Site 3 CoLaboratory and the Treehouse Group worked very hard bringing Maker Faire to Toronto. Although this was officially a "mini" Maker Faire, the phrase heard most often from those in attendance was "I don't see how this is mini".
This was the first time presenting "Take a Picture" to the maker community, and I was anxious to see how they would respond to it. Would they see the connections to museum and pop culture? Would they agree with the criticism we were making? Or would they ignore all the BS and just focus on the really cool thing we had made?
This show will forever have a warm place in my heart: this was the first time I had ever received advanced approval for a show application. Brad and I worked really hard to put together what we felt was a very strong submission. Usually this is followed by a month of waiting to see if we got in or not. Not this time. I had a message sitting in my inbox the very next day, "you know you're in, right?"
The night was capped off with a series of Lightning Talks, which were put together by Alex Leitch.
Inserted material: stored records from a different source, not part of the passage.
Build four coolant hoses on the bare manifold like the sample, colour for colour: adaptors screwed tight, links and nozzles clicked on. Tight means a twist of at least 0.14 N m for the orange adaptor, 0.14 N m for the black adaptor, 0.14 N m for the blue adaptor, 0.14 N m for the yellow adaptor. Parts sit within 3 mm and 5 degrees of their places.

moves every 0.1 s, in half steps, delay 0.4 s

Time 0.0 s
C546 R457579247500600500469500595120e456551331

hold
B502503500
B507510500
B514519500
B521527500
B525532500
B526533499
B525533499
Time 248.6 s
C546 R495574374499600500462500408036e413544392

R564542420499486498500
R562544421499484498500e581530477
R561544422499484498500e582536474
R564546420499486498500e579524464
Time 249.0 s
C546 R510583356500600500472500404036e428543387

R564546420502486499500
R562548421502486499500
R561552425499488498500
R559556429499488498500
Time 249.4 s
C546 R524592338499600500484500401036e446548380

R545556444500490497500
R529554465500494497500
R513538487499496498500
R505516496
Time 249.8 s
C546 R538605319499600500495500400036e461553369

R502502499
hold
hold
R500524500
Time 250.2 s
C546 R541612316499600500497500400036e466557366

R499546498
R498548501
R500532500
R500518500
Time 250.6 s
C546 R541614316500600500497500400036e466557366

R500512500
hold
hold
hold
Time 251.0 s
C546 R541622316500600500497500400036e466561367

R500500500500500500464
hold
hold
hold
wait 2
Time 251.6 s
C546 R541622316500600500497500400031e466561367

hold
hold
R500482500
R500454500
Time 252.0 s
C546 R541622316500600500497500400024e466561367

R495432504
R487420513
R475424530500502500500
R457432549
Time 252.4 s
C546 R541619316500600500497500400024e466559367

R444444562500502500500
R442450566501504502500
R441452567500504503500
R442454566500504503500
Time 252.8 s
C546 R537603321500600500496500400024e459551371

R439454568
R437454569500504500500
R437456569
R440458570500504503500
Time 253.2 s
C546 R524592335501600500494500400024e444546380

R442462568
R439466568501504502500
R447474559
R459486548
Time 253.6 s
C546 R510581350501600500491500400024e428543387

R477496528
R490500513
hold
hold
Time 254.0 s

Brad and I had been "voluntold" to give a Lightning Talk several months earlier, so we gave our presentation on "Take a Picture" to the Maker Faire audience. Marc Reeve-Newson was nice enough to hold my camera for me while I took the stage and record the talk, which is posted at the bottom of this page, along with some other videos from the event.
Things rarely go as smoothly as I would like during a show set-up, especially when the venue is not a fine art gallery. After setting up my display for Toronto's Mini Maker Faire on the Friday night before the opening, I realized that I had too much competing light, and the piece was being washed out. When I got home, I built a quick shade for my paintings out of boxes found on the street.
Our 5-minute lightning talk. Brad and I actually wrapped up and were done by four-and-a-half minutes. Starting with the line "...I could have done that...", we focused on the importance of simplicity in an idea and execution, and how complexity or inaccessibility aren't necessarily virtues. "You could have done this, anyone one could have, but you didn't. We did." This is followed with a technical description of how the project works, and how the invisible paintings were built.